As a throttle, a fixed throttle is typically used, which has a throttle bore with a constant diameter. The diameter of the orifice defines the sensitivity of the leakage monitoring, with the sensitivity of the decreasing diameter monitoring of the Throttle bore increases. A typical diameter of the throttle bore is in the present application in the order of about 0.1 mm.

In a development, the supply device has a gas flow sensor for determining a test gas flow fed to the intermediate chamber. As described above, based on the amount of gas flowing through the throttle per unit time (i.e., the check gas flow), the magnitude of the leakage in the intermediate chamber can be deduced.

The supply device typically has a supply line for the test gas. In the supply line can be selectively provided one or possibly more (small) openings. These orifices make it possible to compensate for changes in pressure caused by changes in the temperature of the test gas that might otherwise cause a leakage of the intermediate chamber to be indicated without actually causing leakage.

In a further development, the EUV radiation generating device comprises at least one pressure sensor for determining a test gas pressure in the intermediate chamber. Based on the Prüfgasdrucks in the intermediate chamber, more precisely on the basis of a drop in Prüfgasdrucks, can also be concluded that a leakage of the intermediate chamber. The leakage can be caused by a failure of the first window, the second window and / or the corresponding seals.

In a development, the EUV radiation generating device has a vacuum generating device for generating an operating pressure in the vacuum chamber. As a vacuum generating device typically serves a vacuum pump. The operating pressure in the vacuum chamber in which the target material is disposed is typically on the order of less than 1.0 mbar. Provided in the vacuum chamber is a target material delivery device that guides the target material along a predetermined path that crosses the target position.
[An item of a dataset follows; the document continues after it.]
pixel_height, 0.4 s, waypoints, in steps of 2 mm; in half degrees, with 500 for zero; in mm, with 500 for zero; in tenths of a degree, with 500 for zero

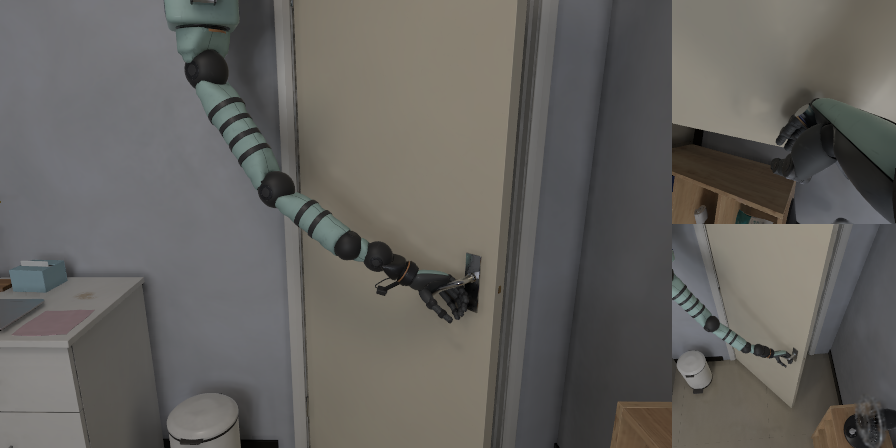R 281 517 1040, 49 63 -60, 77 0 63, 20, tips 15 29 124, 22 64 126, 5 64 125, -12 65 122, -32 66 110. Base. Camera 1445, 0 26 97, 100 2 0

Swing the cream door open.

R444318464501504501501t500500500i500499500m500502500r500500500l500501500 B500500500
In another embodiment, the EUV radiation generating device a focusing device for focusing the laser beam at the target position. The focusing device may have a lens element which transmits the laser radiation and which is formed, for example, from zinc selenide. In addition to or as an alternative to transmitting optical elements, reflecting optical elements can also be used for focusing the laser beam at the target position.

In a further development, the focusing device is arranged in the vacuum chamber. In this case, the beam-guiding chamber can supply a collimated laser beam to the vacuum chamber, which is first focused in the vacuum chamber. It is understood that the focusing can possibly also take place wholly or partly in the beam guiding chamber.

In a further embodiment, at least one of the windows is designed as a plane-parallel plate, wherein preferably both windows are formed as plane-parallel plates. Due to the design as plane-parallel plates, the windows have virtually no optical effect on the typical perpendicular to the plate plane incident laser beam. The material requirement of the material transmitting the laser beam when using plane-parallel plates is low, since the diameter of the plate or disc used must be chosen only slightly larger than the beam diameter of the laser beam, wherein the thickness of the plates can be chosen comparatively small.

In a further development, at least one of the windows is formed from diamond, preferably both windows are formed from diamond. The use of (artificially manufactured) diamond windows has proven to be favorable, since the high laser power (> 1 kW) of the laser beam introduced heat due to the high thermal conductivity of the diamond material can be effectively dissipated. However, the manufacturing costs for the diamond material are comparatively high, so that the thickness of the window should not be too large. In addition, even when using a window with a comparatively large thickness, for example, inadequate cooling can result in the thermal destruction of the diamond material (burnup).

In a further embodiment, the beam-guiding chamber has a device for widening the laser beam. The CO ₂ laser beam used for generating EUV radiation has a high radiation power (eg greater than 1 kW), so that it is favorable to use comparatively large beam diameters in order not to increase the intensity of the laser radiation as it passes through transmitting optical elements to be let. For the beam expansion of laser radiation with large beam diameters, the use of off-axis parabolic (oid) has proven to be beneficial, as for example in the US 2011/0140008 A1 is described.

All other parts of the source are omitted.